Baltimore Orioles owner Peter Angelos will receive a payment of $75 million for the Washington Nationals' 10 percent stake in the Mid-Atlantic Sports Network, the new TV venture formed to air Nationals and Orioles games.

Major League Baseball (MLB) will pay the first $37.5 million of the fee due June 30, according to sources familiar with the agreement that MLB struck with Mr. Angelos in March.

A senior baseball official said that MLB's central office will make the payment.

However, some groups seeking to buy the Nationals fear that MLB, which owns the Nationals, will seek to indirectly recoup the money when it auctions off the team this year.

Who will make the second payment of $37.5 million, due June 30, 2006, is not clear. Some sources think the Nationals' new owners ultimately will be responsible for the full $75 million.


The $75 MM payment represents the 10% stake in MASN the Nationals 'earned' as part of the Angelos bribe. There's no word on whether the serial numbers of the bills need to be non-consecutive, or whether they need to exchange it in front of the Paper Moon Diner, or if they can just stuff it in a duffle bag in a locker at the newly-renamed Thurgood Marshall Airport.

Either way, my once-respectable, but now highly-dubious math skills tell me, that they're valuing MASN at $750 MM. Those same eroded math skillzzz tell me that's a freakin' quarter of a freakin' billion dollars!

I'm certainly no expert in TV network valuation, but doesn't that seem a little.... high?

The always-valuable (but not $750 MM worth of value) Eric Fisher answers that in a diplomatic way, to say the least:
[The high price of the network is] a reflection of the optimism that MLB and the Orioles have in the venture and the growing importance of team-owned regional TV networks in professional sports.
An 80 percent stake in the New England Sports Network, for example, added an estimated $250 million to $300 million to the sale of the Boston Red Sox three years ago.

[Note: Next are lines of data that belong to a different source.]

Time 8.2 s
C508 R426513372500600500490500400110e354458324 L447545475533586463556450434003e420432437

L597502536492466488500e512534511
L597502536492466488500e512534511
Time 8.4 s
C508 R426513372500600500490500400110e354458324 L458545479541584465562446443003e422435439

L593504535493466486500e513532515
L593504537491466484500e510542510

Yeah... maybe I AM an expert in TV valuation. A network that has carriage everywhere from Stamford to Burlington, all the way to Quoddy Head and a team that's one of the most popular draw in the entire country, let alone New England, is valued at three times as much? I don't know how the populations match up -- and I don't really want to guess -- but I feel comfortable assuming (Knowing full-well that that could make an ass out of you and me) that MASN's isn't reaching three times the number of people as NESN.

As Jack Evans says in the article, "Why would [MLB] make a deal like that? It doesn't make any sense. They're bidding against themselves."

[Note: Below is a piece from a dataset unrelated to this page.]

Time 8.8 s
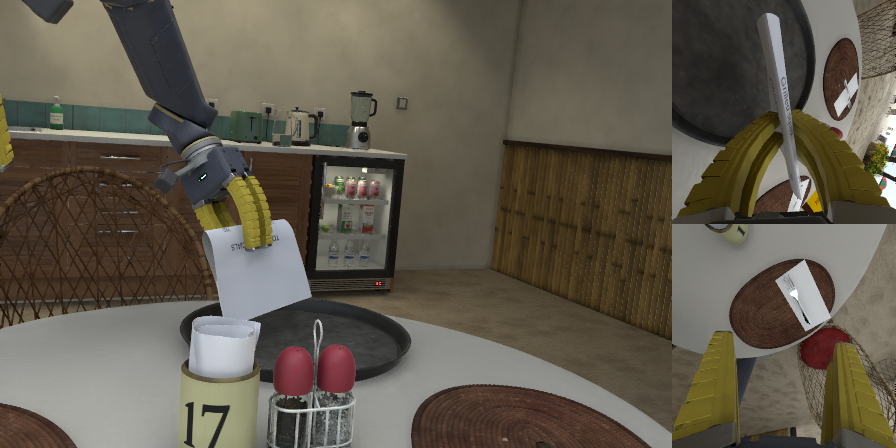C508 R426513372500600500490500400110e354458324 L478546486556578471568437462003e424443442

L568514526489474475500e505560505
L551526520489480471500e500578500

The article creates a few more troubling questions -- ones that have lingered in my mind, but still don't have any sort of firm resolution. This one has always made me wonder:
The agreement between Mr. Angelos and MLB mandates parity in the TV distribution of the games of both clubs. The Orioles plan to move their local pay TV games from Comcast SportsNet to MASN in 2007, and the network intends to show the same number of games for each club and provide equal exposure for each in the other's market

If they want to show the same number of games and have equal coverage, that seems great. Yet, unless they're able to clear two stations, or paw off some of their coverage to local affiliates, which would seemingly defeat the point of MASN, doesn't this mean there'll be fewer Nationals games and Orioles games on TV? 90% of their games will take place at the same time.
And if there's equal exposure in both markets, one's going to have to be relegated to the ether, taking place only for those fans actually in the stands.

In NY, where springtime is hell with the Yankees, Mets, Nets, Rangers, Islanders, Knicks, Devils all playing, they're good about clearing space for the secondary broadcasts.

But here, MASN is working with a clearly pissed-off Comcast, who has less interest in airing MASN than showing that God Awful "Faith Walk" public access show with the American Idol reject gospel singers 'singers'.

Getting them to air MASN alone is proving to be difficult enough. Clearing an extra station ain't gonna be easy!

And Direct TV is not an option for most people either. Many apartment and condo dwellers simply don't have access. Comcast knows that.

So, for now, as it has been, it's MLB.TV. It's a start. But, hopefully not the end.